Très vite, on sent venir le piège. « Tous les efforts du secrétariat d’Etat en matière de crédits ne peuvent rien face à l’indisponibilité de nos éléments dont les activités ne permettent pas les absences de plus en plus longues exigées par les compétitions internationales. » explique Robert Busnel, le Directeur Technique National, pas le plus enthousiaste.
En septembre, soit trois semaines avant le début du rendez-vous européen, l’équipe de France fourbit ses armes aux tournois de Genève et de Moscou. En Suisse, un jeune échalas lorrain de 17 ans et demi, Jean-Claude Bonato, fait ses grands débuts en bleu. Si elle bat la Suisse, l’équipe de France perd contre la Tchécoslovaquie et, par deux fois, contre l’URSS. Rien de dramatique, mais rien d’encourageant non plus, puisque les défections s’enchainent : Maxime Dorigo, le meilleur Tricolore à Rio (au point de susciter la convoitise de grands clubs italiens et de la fédération qui voulait le naturaliser), Henri Grange, Bernard Mayeur, Michel Leray.
SEULS CINQ RESCAPES DE RIO
Craignant une déroute, André Buffière est partisan du forfait. Il ne sera pas suivi par les instances.
Au final, il ne reste que cinq joueurs de l’équipe qui avait disputé le Mondial : le Manceau Christian Baltzer, promu capitaine, le Denaisien Jean Degros, le Puciste Michel Rat, l’Antibois Jean-Claude Lefèvre et le jeune Roannais Alain Gilles, 19 ans, qui s’était révélé au Brésil.

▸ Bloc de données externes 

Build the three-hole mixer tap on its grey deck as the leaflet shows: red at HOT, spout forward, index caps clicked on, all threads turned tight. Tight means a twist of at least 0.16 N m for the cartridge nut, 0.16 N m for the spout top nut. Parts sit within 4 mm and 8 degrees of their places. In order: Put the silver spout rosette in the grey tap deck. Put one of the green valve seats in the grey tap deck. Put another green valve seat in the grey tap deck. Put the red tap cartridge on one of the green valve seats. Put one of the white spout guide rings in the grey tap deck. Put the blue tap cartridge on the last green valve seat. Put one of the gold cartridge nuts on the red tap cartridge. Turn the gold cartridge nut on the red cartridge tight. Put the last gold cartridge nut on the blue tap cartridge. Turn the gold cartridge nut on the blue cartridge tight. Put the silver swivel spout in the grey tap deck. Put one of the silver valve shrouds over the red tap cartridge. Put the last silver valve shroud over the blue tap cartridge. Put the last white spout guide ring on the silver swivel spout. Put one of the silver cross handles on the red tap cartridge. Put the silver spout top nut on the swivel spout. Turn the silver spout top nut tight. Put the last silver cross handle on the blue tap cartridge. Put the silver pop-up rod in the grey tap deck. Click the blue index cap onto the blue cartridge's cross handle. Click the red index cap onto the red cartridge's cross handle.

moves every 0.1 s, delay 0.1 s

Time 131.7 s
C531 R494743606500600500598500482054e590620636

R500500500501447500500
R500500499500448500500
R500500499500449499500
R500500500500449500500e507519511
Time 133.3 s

Robert Busnel fait « confiance » à cette jeune équipe, estimant qu’elle peut décrocher une place dans les cinq premiers. Soit dans la lignée historique au palmarès européen pour les Bleus qui restent sur une 3eme place en 1959 à Istanbul et une 4eme deux ans plus tard à Belgrade.

La poste polonaise a édité une série de six timbres pour l’occasion.
Toujours est-il que le DTN semble ouvertement se défausser en préférant se rendre à Tokyo pour repérer des installations possibles pour les Bleus aux JO plutôt que soutenir les Tricolores en Pologne.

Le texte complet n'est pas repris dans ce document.